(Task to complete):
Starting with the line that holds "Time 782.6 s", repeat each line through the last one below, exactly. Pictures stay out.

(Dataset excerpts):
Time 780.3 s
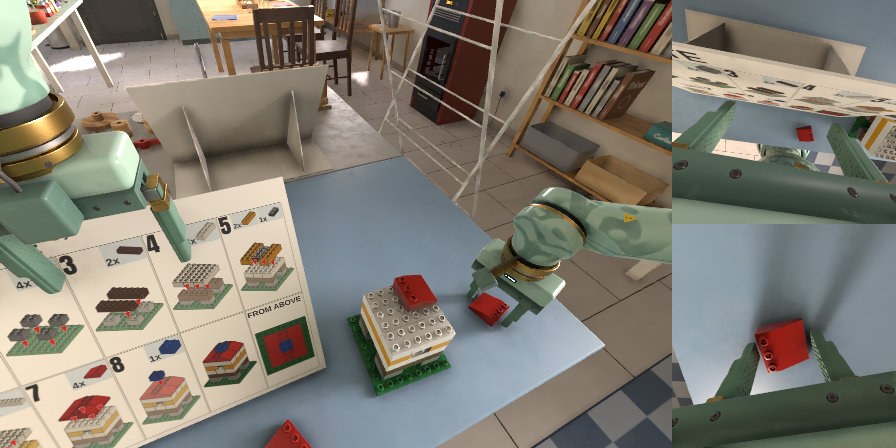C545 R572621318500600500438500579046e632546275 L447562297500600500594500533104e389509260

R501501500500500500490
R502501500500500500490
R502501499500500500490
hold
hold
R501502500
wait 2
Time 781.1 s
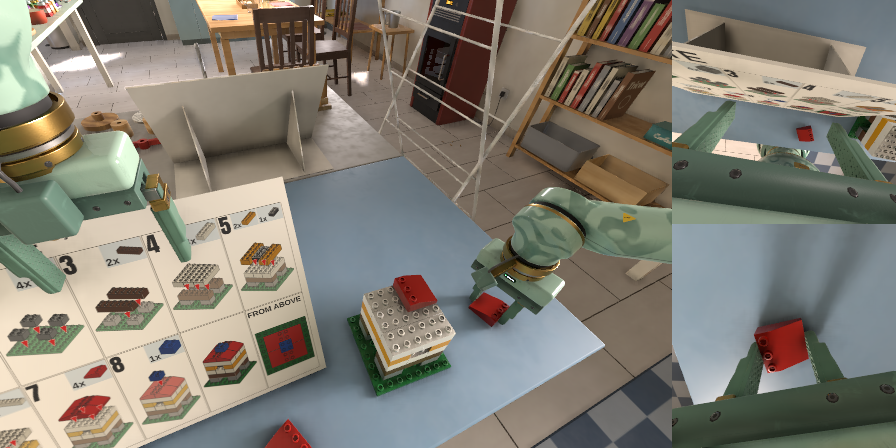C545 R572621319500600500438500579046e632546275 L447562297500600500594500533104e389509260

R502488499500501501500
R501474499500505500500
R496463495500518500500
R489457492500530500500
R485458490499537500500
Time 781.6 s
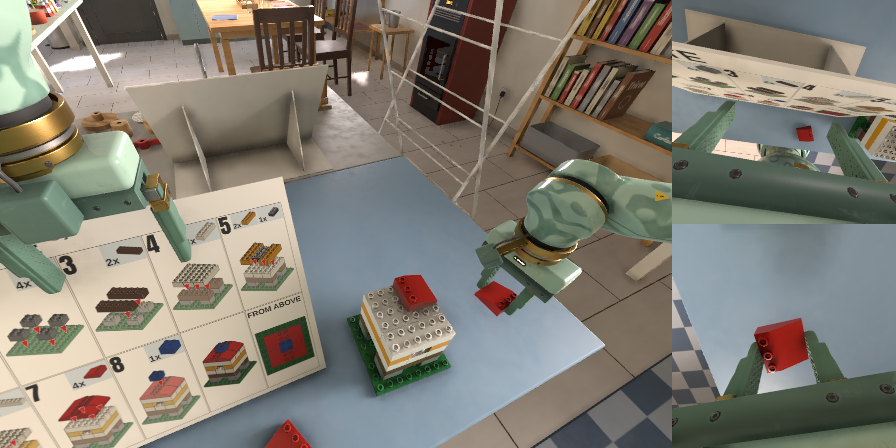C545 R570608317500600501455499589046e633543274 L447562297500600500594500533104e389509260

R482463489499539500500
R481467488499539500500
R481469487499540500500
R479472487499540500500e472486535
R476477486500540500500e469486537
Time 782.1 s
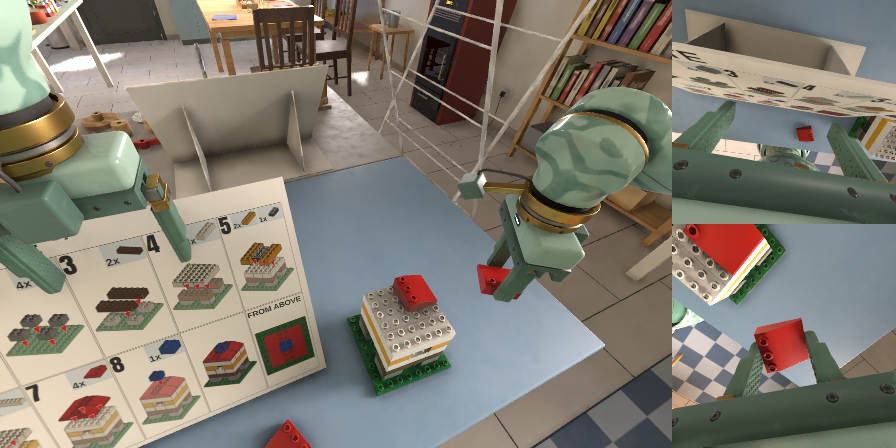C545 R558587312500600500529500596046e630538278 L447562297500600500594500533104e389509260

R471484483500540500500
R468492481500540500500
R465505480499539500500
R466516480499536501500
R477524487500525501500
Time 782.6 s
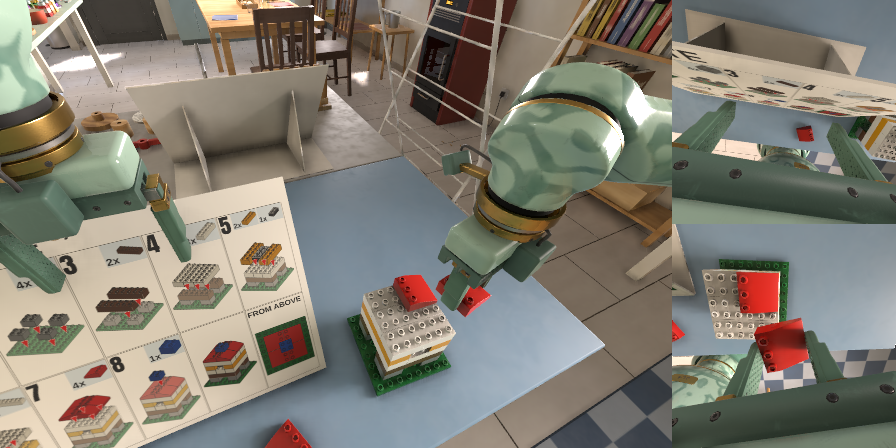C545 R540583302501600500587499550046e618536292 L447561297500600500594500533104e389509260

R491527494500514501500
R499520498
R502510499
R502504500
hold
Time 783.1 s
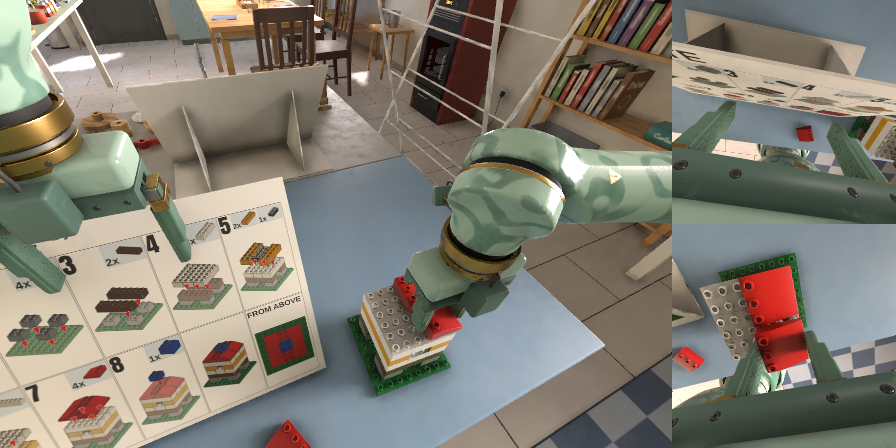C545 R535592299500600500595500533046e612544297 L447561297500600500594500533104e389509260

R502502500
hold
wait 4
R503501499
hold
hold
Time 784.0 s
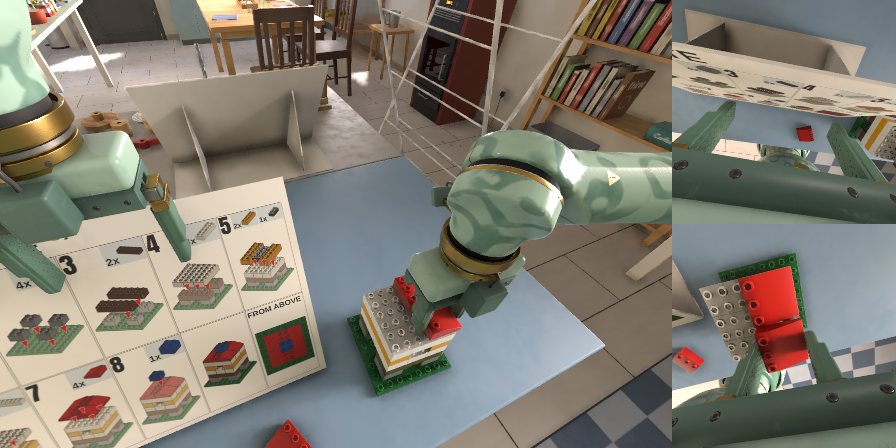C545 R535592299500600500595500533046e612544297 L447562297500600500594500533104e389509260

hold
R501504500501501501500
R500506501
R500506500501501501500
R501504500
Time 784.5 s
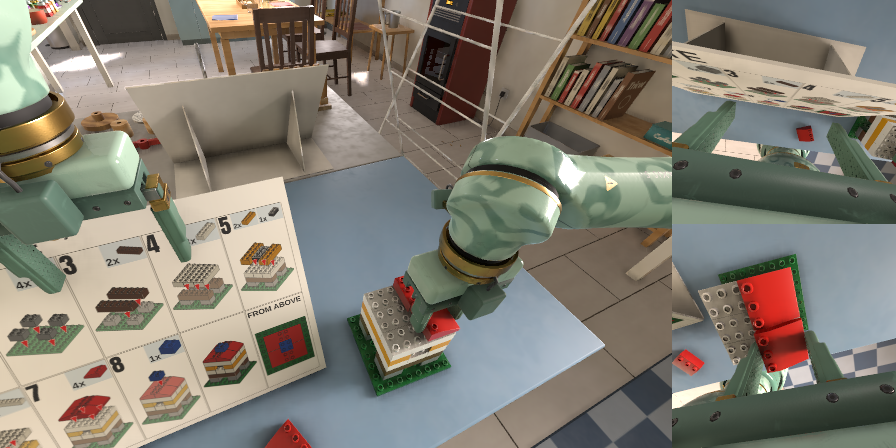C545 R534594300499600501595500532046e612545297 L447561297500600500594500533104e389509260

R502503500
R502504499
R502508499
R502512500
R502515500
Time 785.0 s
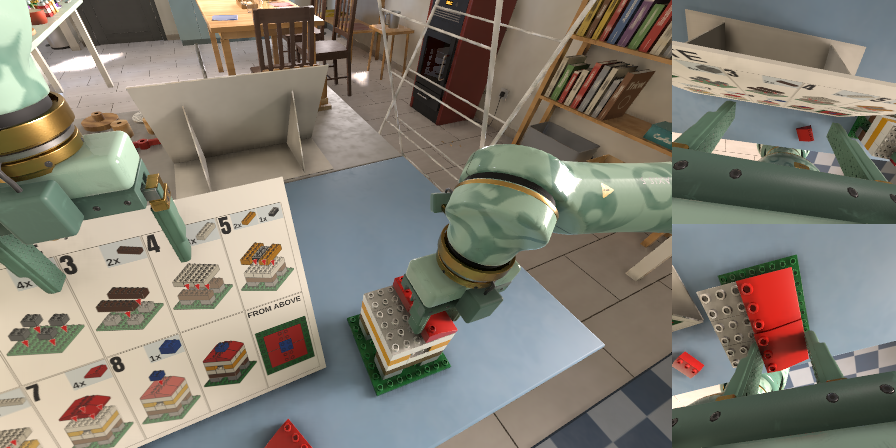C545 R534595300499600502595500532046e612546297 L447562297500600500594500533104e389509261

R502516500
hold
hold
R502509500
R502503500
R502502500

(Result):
Time 782.6 s
C545 R540583302501600500587499550046e618536292 L447561297500600500594500533104e389509260

R491527494500514501500
R499520498
R502510499
R502504500
hold
Time 783.1 s
C545 R535592299500600500595500533046e612544297 L447561297500600500594500533104e389509260

R502502500
hold
wait 4
R503501499
hold
hold
Time 784.0 s
C545 R535592299500600500595500533046e612544297 L447562297500600500594500533104e389509260

hold
R501504500501501501500
R500506501
R500506500501501501500
R501504500
Time 784.5 s
C545 R534594300499600501595500532046e612545297 L447561297500600500594500533104e389509260

R502503500
R502504499
R502508499
R502512500
R502515500
Time 785.0 s
C545 R534595300499600502595500532046e612546297 L447562297500600500594500533104e389509261

R502516500
hold
hold
R502509500
R502503500
R502502500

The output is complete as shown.